In general, I read an article on Habré , which is a translation of the T-shirt blog.

The article describes SIMD features and provides examples of optimizations without using this feature.

Trivial loop

```
public int Sum(ReadOnlySpan<int> source)
{
int result = 0;
for (int i = 0; i < source.Length; i++)
{
result += source[i];
}
return result;
}
```

A cycle that is 20% faster than the previous one:

```
public unsafe int SumUnrolled(ReadOnlySpan<int> source)
{
int result = 0;
int i = 0;
int lastBlockIndex = source.Length - (source.Length % 4);
// Pin source so we can elide the bounds checks
fixed (int* pSource = source)
{
while (i < lastBlockIndex)
{
result += pSource[i + 0];
result += pSource[i + 1];
result += pSource[i + 2];
result += pSource[i + 3];
i += 4;
}
while (i < source.Length)
{
result += pSource[i];
i += 1;
}
}
return result;
}
```

And how is this speed achieved? Ok, I agree that disabling array bounds checking improves performance. However, does it have any impact that several summations are performed at 1 iteration of the loop at a time?

Yes, most likely the number of jumps has decreased at a low level, but isn't the processor itself capable of solving this with the help of predictions and speculative execution?

## Answer:

In the article right before the listing it says:

Most modern processors can perform four addition operations in one cycle (under optimal conditions), as a result of which, with the correct "layout" of the code, you can sometimes improve performance, even in a single-threaded implementation.

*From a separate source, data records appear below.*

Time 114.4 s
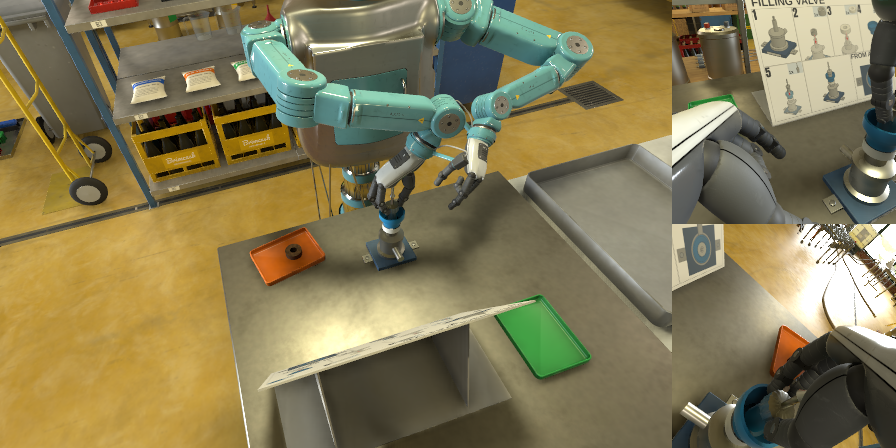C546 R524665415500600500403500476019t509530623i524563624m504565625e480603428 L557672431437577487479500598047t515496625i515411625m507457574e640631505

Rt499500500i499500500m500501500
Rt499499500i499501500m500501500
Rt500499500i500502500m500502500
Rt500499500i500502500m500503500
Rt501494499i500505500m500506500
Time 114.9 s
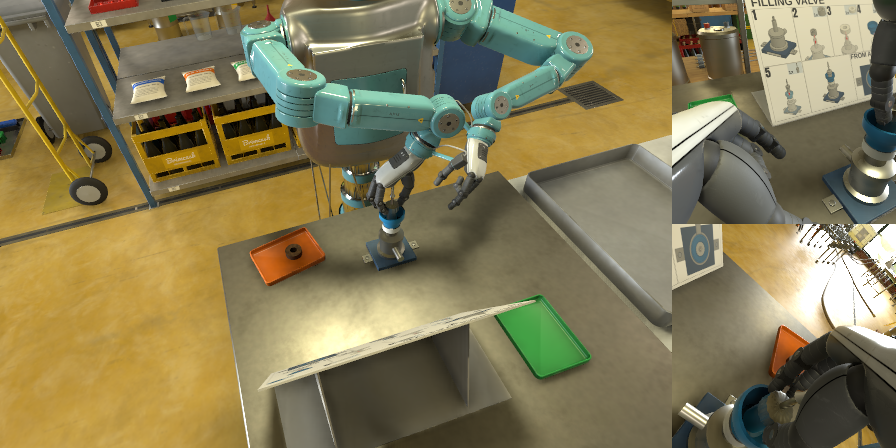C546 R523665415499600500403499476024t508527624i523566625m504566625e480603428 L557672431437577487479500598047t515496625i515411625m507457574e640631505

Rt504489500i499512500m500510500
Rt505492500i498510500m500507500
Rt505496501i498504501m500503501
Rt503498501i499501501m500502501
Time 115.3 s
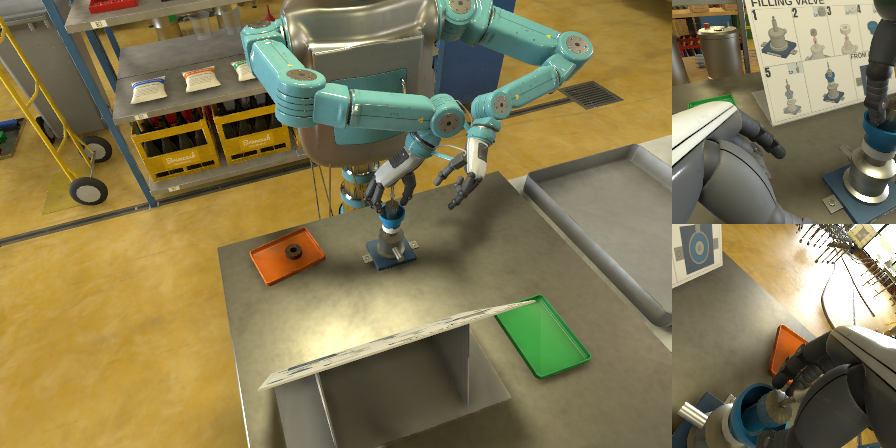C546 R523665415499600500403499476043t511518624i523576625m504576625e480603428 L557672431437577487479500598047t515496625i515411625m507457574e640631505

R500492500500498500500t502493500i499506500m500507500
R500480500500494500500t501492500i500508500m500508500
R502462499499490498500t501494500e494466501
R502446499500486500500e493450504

The cores in modern processors contain multiple ALUs. Starting with Haswell, Intel processor cores contain four arithmetic calculators and four address blocks . Therefore, each core can perform four arithmetic micro-ops at the same time. And four memory access operations.

```
result += pSource[i + 0];
result += pSource[i + 1];
result += pSource[i + 2];
result += pSource[i + 3];
```

Here you have four indirect addresses, which load four address blocks, and four accumulator additions, which load four arithmetic blocks. Therefore, the ALU in the processor is maximally loaded.

In addition, there are four times fewer comparisons in the expanded loop, that is, four times fewer *extra instructions* in the ALU.